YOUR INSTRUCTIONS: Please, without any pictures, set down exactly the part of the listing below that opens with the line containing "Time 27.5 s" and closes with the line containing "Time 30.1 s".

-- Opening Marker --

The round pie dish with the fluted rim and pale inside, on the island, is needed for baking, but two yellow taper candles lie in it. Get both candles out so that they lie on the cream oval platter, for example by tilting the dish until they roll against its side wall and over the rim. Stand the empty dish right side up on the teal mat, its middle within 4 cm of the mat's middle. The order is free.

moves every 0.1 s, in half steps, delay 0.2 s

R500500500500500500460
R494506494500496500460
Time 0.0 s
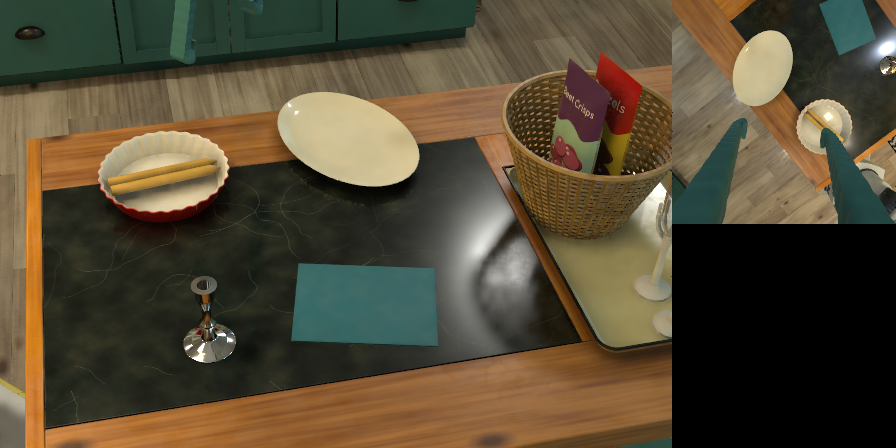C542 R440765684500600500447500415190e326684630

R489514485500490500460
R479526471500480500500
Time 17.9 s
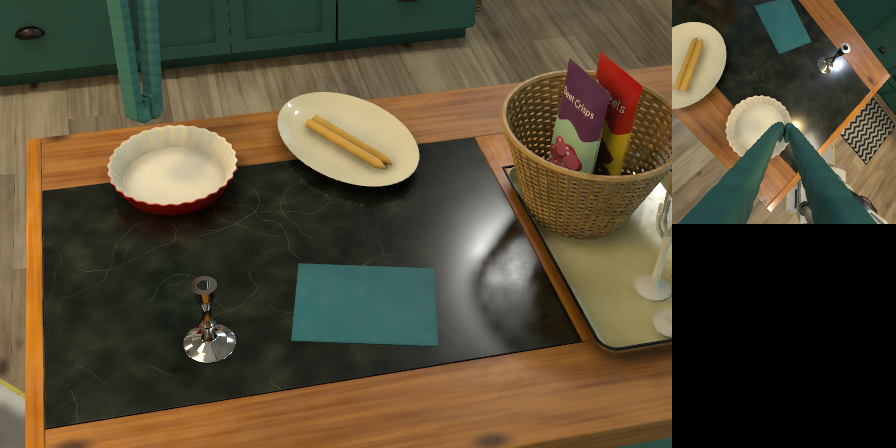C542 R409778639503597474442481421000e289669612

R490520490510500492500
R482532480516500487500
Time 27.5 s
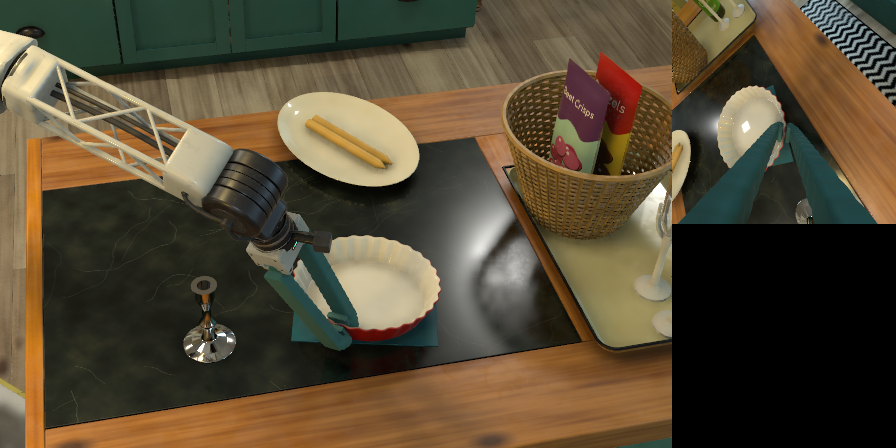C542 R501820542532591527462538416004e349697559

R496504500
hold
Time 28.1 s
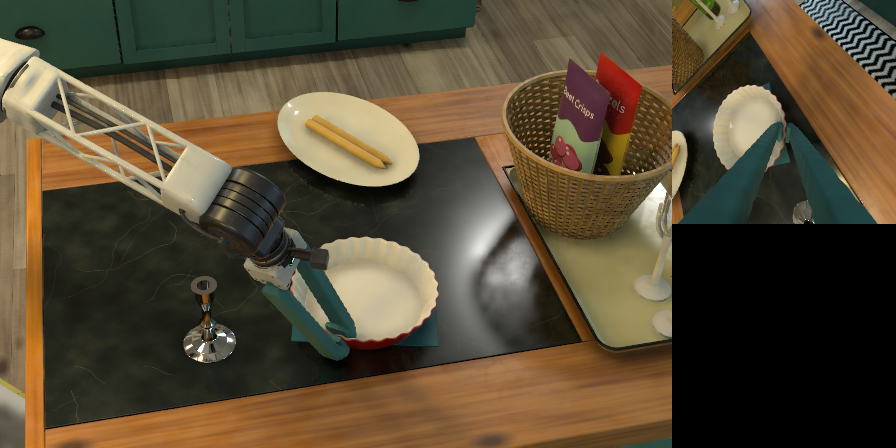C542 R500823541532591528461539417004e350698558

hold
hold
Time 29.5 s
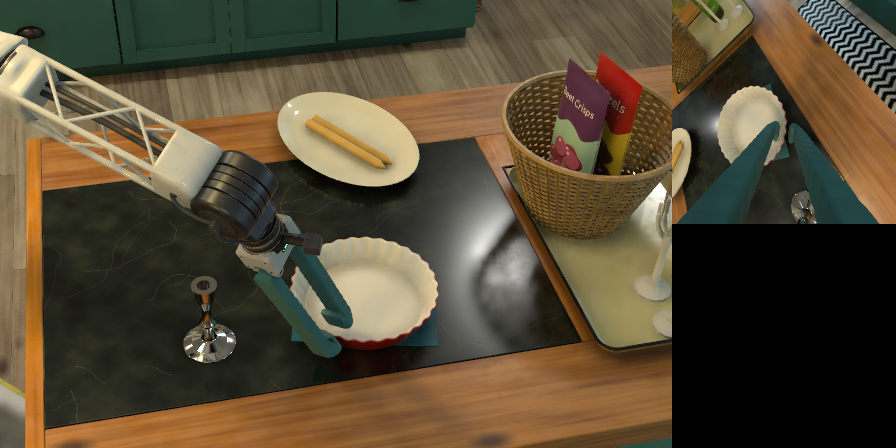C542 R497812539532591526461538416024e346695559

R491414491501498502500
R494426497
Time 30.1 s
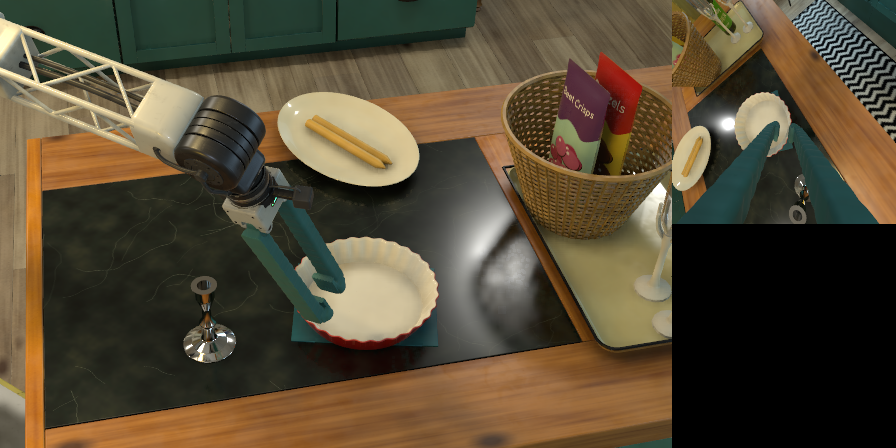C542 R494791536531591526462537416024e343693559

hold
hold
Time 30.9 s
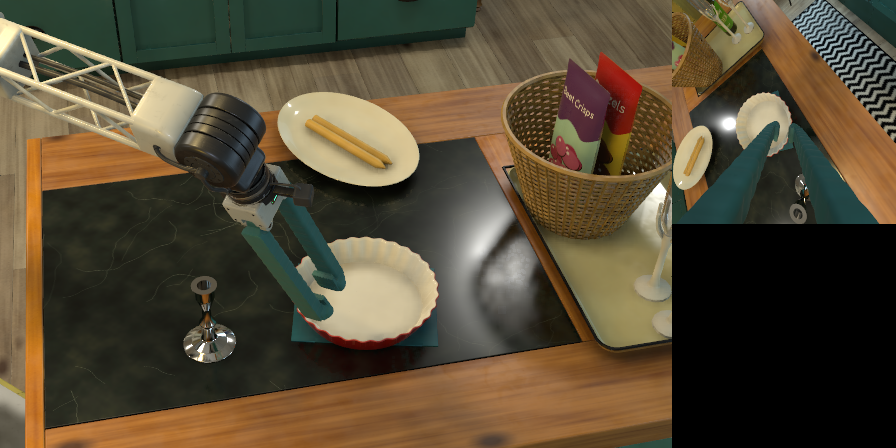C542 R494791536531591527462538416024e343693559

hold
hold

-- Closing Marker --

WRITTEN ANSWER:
Time 27.5 s
C542 R501820542532591527462538416004e349697559

R496504500
hold
Time 28.1 s
C542 R500823541532591528461539417004e350698558

hold
hold
Time 29.5 s
C542 R497812539532591526461538416024e346695559

R491414491501498502500
R494426497
Time 30.1 s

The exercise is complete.